JohnReedLOL commented 4 years ago

Referring to this code in users.ts:

/**
 * POST /account/profile
 * Update profile information.
 */
export const postUpdateProfile = async (req: Request, res: Response, next: NextFunction) => {
    await check("email", "Please enter a valid email address.").isEmail().run(req);
    // eslint-disable-next-line @typescript-eslint/camelcase
    await sanitize("email").normalizeEmail({ gmail_remove_dots: false }).run(req);

    const errors = validationResult(req);

    if (!errors.isEmpty()) {
        req.flash("errors", errors.array());
        return res.redirect("/account");
    }

    const user = req.user as LandlordDocument;
    Landlord.findById(user.id, (err, user: LandlordDocument) => {
        if (err) { return next(err); }
        user.email = req.body.email || "";
        user.profile.name = req.body.name || "";
        user.profile.gender = req.body.gender || "";
        user.profile.location = req.body.location || "";
        user.profile.website = req.body.website || "";
        user.save((err: WriteError) => {
            if (err) {
                if (err.code === 11000) {
                    req.flash("errors", { msg: "The email address you have entered is already associated with an account." });
                    return res.redirect("/account");
                }
                return next(err);
            }
            req.flash("success", { msg: "Profile information has been updated." });
            res.redirect("/account");
        });
    });
};

Doesn't user in "const user = req.user as LandlordDocument;" already contain everything that the user in the database contains (which you are looking up via " Landlord.findById(user.id").

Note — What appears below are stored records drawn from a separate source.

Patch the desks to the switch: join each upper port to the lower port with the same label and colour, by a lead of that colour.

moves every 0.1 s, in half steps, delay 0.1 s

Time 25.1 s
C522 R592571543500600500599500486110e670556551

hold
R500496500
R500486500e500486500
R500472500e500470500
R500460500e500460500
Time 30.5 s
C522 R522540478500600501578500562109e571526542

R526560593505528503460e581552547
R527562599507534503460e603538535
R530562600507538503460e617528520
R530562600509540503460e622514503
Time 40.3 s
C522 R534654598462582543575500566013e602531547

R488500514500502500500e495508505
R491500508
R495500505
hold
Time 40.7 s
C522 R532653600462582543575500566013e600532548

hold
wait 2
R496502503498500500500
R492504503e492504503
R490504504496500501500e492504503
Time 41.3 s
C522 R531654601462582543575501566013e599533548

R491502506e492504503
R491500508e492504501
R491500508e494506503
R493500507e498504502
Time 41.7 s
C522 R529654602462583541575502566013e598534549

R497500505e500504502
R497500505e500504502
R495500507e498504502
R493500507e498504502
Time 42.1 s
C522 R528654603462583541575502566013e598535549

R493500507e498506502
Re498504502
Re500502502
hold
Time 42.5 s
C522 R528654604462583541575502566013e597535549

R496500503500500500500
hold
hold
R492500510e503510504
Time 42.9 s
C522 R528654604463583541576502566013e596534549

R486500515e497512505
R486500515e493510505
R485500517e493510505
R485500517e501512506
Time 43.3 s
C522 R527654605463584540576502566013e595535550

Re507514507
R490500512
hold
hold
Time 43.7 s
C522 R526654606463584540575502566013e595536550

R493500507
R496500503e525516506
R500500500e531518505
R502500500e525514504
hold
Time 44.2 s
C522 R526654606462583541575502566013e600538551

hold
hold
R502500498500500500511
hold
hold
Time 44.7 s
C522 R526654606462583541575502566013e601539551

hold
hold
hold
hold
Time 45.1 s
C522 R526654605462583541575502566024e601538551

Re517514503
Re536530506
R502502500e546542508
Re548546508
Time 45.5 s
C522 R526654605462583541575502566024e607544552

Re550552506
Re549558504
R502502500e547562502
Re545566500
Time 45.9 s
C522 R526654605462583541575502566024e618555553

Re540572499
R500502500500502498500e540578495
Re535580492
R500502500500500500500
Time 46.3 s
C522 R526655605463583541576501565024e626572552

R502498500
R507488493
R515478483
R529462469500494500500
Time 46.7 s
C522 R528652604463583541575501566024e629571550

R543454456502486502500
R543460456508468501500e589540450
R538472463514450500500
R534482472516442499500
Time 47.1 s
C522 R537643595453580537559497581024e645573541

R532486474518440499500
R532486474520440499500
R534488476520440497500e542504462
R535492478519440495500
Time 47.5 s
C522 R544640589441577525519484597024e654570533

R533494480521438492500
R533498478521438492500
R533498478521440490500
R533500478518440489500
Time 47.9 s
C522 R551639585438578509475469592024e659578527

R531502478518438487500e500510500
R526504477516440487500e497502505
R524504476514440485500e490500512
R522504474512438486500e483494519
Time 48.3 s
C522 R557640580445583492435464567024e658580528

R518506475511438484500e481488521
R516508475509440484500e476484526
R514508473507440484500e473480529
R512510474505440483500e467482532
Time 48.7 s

Basically aren't you looking up another user with the exact same values as req.user and then shadowing the user variable? Can't you simplify it to this:

/**
 * POST /account/profile
 * Update profile information.
 */
export const postUpdateProfile = async (req: Request, res: Response, next: NextFunction) => {
    await check("email", "Please enter a valid email address.").isEmail().run(req);
    // eslint-disable-next-line @typescript-eslint/camelcase
    await sanitize("email").normalizeEmail({ gmail_remove_dots: false }).run(req);

    const errors = validationResult(req);

    if (!errors.isEmpty()) {
        req.flash("errors", errors.array());
        return res.redirect("/account");
    }

    const user = req.user as LandlordDocument;
        if (err) { return next(err); }
        user.email = req.body.email || "";
        user.profile.name = req.body.name || "";
        user.profile.gender = req.body.gender || "";
        user.profile.location = req.body.location || "";
        user.profile.website = req.body.website || "";
        user.save((err: WriteError) => {
            if (err) {
                if (err.code === 11000) {
                    req.flash("errors", { msg: "The email address you have entered is already associated with an account." });
                    return res.redirect("/account");
                }
                return next(err);
            }
            req.flash("success", { msg: "Profile information has been updated." });
            res.redirect("/account");
    });
};

That way you don't have an extra database lookup and an extra "user" variable.